Great! Now, all we need to do is to train the object detection model and we are good to go, right? To burst the bubble, no. We talked plenty about the process, but we didn’t talk about the data itself, which is one of the main elements of any Data Science pipeline. So let’s put a pin on the model and process, and talk about data.

Let’s talk about another big distinction at this point, first. We always hear terms and phrases like, “Big Data”, “Data is the new gold”, “Data in abundance”, but the fact of the matter is that unstructured and unprocessed data is in abundance. And again, when we start learning about Deep Learning and Data Science in general, we come across datasets like Iris or MNIST, etc. These are well-processed data, and it takes effort to do that. This effort goes unrealized most of the time, but consider curating a dataset with 70,000 images of different digits, of different handwriting, or something even bigger and more relevant to the project, such as the COCO dataset.
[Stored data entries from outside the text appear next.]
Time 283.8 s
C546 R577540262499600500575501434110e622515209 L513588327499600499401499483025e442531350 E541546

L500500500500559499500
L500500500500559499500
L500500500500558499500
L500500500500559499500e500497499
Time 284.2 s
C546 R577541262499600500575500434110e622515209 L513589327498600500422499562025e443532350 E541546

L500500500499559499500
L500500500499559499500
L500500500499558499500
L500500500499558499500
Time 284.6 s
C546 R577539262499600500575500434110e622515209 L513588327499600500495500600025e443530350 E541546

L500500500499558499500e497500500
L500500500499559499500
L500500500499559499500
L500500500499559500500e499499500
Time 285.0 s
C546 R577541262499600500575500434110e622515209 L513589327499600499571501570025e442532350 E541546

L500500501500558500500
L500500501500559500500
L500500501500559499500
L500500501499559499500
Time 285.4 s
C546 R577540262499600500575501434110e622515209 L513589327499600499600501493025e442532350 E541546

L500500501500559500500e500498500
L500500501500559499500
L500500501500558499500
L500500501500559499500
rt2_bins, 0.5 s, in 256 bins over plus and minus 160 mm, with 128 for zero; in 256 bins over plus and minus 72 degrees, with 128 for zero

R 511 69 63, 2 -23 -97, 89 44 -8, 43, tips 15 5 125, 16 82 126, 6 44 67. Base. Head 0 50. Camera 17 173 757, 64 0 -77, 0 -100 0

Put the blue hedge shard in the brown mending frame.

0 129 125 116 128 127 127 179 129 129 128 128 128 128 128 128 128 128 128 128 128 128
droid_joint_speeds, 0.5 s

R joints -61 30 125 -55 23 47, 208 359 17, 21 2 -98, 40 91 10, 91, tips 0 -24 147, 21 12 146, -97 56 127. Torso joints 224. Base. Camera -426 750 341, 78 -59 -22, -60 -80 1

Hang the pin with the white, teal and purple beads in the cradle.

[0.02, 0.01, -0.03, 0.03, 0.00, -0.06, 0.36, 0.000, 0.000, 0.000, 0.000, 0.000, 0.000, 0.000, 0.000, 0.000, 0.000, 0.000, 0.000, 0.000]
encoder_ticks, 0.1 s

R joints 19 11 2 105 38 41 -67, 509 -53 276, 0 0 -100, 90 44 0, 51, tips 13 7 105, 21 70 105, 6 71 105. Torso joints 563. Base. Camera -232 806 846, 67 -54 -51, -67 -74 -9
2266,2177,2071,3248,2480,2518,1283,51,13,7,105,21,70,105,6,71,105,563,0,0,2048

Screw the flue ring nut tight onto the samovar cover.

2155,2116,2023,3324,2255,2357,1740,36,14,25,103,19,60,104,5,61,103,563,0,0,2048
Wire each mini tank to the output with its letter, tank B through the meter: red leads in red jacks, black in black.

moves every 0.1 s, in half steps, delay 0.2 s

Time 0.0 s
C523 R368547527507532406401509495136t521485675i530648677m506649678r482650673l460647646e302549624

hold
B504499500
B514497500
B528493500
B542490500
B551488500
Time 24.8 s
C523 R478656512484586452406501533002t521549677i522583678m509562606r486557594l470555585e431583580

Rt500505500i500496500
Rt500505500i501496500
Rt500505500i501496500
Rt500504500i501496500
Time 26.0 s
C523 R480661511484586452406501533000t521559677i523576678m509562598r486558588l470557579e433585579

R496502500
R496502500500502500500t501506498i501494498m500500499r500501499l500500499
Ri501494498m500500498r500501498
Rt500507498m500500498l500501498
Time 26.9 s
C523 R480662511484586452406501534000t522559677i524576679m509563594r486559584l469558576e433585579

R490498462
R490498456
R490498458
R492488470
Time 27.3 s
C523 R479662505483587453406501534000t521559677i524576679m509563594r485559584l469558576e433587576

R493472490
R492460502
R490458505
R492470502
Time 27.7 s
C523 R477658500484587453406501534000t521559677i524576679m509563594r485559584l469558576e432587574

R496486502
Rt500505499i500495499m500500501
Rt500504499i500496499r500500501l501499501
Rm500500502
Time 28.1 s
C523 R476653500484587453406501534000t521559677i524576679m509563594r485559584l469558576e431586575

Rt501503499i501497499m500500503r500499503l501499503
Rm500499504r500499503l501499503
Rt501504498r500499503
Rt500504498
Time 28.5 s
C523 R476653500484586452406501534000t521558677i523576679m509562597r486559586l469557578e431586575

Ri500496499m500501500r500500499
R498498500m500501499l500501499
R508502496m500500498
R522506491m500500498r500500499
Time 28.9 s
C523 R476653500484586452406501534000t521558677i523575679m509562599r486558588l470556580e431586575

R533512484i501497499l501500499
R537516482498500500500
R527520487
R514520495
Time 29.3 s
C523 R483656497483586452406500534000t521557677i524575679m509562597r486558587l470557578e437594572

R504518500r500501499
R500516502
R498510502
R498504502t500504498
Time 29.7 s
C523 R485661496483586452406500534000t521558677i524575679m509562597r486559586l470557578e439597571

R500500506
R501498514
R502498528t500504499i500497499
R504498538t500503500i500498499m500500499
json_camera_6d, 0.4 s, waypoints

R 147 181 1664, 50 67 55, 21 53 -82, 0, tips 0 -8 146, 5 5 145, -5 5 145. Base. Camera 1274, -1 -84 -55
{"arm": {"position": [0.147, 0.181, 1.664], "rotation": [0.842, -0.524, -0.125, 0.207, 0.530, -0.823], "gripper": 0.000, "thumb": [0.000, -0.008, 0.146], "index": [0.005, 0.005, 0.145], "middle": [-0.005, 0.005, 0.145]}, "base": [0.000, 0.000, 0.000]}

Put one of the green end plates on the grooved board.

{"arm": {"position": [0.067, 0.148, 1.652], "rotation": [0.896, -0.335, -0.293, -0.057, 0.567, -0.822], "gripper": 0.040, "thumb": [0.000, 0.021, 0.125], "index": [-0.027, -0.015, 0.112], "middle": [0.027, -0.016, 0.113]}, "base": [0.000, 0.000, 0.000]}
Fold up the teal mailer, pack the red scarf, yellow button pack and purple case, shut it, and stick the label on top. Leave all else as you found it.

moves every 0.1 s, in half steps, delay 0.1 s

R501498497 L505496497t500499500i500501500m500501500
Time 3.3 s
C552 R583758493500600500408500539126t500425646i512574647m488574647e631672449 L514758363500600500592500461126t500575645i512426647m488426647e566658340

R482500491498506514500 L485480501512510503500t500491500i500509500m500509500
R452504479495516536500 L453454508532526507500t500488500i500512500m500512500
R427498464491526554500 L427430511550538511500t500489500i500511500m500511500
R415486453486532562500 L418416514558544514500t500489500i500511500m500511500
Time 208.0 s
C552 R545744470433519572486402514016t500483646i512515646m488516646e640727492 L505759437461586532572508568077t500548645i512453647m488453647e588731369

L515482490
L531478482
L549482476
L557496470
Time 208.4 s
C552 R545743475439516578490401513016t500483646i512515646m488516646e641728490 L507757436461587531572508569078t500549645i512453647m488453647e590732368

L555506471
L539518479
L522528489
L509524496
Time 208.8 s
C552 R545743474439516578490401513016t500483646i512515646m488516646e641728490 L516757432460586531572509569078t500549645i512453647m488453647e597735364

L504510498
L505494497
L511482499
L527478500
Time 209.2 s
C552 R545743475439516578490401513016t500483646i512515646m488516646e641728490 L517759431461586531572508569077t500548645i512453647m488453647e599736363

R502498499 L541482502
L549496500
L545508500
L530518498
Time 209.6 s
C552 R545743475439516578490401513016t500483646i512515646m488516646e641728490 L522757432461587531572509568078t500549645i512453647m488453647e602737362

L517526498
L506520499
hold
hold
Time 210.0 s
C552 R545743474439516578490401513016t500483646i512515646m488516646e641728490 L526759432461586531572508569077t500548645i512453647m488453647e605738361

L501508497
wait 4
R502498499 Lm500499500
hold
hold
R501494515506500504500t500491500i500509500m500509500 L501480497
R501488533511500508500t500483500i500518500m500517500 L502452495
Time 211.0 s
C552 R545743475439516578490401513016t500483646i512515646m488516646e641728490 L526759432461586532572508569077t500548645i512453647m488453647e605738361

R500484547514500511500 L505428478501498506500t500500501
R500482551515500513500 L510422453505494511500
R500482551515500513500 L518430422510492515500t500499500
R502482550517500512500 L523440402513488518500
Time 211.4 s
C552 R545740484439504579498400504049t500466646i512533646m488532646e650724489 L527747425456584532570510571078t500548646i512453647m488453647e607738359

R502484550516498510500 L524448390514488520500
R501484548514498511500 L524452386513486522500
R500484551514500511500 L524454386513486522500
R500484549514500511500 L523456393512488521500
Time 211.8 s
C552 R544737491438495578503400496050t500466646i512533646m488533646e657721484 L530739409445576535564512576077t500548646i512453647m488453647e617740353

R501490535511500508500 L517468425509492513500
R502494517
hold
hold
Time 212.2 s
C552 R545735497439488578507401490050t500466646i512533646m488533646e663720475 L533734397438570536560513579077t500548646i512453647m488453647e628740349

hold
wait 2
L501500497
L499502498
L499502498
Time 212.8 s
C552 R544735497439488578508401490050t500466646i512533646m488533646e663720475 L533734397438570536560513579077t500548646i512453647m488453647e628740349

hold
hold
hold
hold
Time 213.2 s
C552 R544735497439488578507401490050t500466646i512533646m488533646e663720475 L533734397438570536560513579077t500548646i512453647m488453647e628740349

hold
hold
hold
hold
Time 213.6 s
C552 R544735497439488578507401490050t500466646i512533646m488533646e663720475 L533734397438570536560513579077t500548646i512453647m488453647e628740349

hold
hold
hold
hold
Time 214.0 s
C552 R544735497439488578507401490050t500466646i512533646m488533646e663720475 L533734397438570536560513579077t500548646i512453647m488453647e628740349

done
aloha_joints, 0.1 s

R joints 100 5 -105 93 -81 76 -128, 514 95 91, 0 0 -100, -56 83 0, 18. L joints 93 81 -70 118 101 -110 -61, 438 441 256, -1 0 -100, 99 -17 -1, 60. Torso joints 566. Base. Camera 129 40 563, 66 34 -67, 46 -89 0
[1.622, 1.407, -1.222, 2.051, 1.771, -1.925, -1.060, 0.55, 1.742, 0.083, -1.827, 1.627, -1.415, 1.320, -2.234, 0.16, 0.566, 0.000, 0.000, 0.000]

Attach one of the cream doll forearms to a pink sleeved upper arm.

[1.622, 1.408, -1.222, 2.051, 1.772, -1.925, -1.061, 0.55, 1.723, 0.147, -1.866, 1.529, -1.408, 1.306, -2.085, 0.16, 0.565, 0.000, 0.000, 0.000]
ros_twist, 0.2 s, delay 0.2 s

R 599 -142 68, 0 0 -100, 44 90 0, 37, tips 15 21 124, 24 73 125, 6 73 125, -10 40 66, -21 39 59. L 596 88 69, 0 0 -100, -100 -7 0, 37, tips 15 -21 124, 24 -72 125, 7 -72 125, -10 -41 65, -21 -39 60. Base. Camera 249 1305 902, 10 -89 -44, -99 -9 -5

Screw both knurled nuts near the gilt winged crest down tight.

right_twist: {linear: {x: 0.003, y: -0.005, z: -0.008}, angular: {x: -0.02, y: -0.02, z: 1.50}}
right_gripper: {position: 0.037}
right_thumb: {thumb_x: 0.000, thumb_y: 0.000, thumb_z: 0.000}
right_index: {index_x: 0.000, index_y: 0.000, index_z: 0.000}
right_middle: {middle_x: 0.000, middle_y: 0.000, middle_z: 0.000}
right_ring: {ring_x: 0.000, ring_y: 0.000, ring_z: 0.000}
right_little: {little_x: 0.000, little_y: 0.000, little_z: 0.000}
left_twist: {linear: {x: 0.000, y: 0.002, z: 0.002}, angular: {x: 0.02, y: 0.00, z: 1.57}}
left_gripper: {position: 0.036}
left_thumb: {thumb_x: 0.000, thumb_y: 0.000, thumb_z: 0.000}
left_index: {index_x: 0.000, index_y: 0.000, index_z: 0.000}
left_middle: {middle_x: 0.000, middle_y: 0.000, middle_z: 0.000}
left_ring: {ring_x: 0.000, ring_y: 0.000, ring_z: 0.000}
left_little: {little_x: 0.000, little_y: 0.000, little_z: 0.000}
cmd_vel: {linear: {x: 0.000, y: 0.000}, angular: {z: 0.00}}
Collecting and processing such large-scale datasets is neither easy nor cheap. Most of the time in professional scenarios, the data relevant to the task is not available and rather needs to be collected, curated, and processed well before even considering starting the whole training-testing-experimentation cycle.

And such is our case. We need a dataset of food ingredients, with bounding box information of different labels across all these images. And spoiler alert, such a dataset is not readily available, and hence we need to put in the extra effort to prepare the dataset ourselves, which is more of a manual boring task than a fun coding challenge, but again, a very crucial part of the whole lifecycle.

This step in the project lifecycle involves us collecting data, annotating it with bounding box information, structuring it before it can then be passed on to the model for training. For the sake of simplicity, we rather choose to work with 10–20 ingredients than a whole bunch of ingredients, sleepless nights, and a jug full of coffee. The ingredients are chosen as per their frequency in different dishes in the Indian Food 101 dataset. As of now, only 10 ingredients are chosen. This dataset will also be important in a later part when we would have to predict dishes from the recognized ingredients, but more on that later.

Curry leaves, Garam masala, Ghee, Ginger, Jaggery, Milk, Rice flour, Sugar, Tomato, Urad dal

Now that we have our list of top 10 dishes that we want to work with, we need a way to collect this data, and that too in a well-structured way. There could be multiple ways of doing this. One can go around flaunting their photography skills and get images of these 10 ingredients, but that sounds too much manual labor. Engineering is also about being crafty and lazy, which leads to smart alternatives to painstaking work. Hence, an easy alternative to this would be to download the data from different free sources and web searches. But an even smarter approach would be to write a web scraper to get the data automatically from different free sources.

We choose the third option. Writing a web scraper to do the task for us, is better than clicking and collecting images manually ourselves. We collect the data in a manner that for each label(food ingredient) there is a separate folder, and we can control the number of images we want to scrape.

food-ingredients/
|--curry-leaves/
|--garam-masala/
.
.
.
|--urad-dal/

There remains one task left before getting back to the model itself, and with fewer alternatives than the previous one. The task of annotating and creating bounding boxes on each of the images. Either we can do this manually using tools like LabelImg or we can choose some entirely different approach, such as Semi-supervised object localization, but let’s refrain from talking about the latter since it’s out of the scope for this discussion. Let’s stay on this track and manually annotate the data. The YOLO v5 project expects a very particular directory structure for the data:

Folder Structure

And hence we convert the above data to replicate the above folder structure with the following piece of code:

After this using the LabelImg tool we generate the bounding boxes for each of the images in the train and val splits. And here is when we go back to our initial motivation and remind ourselves why we were working on this project in the first place.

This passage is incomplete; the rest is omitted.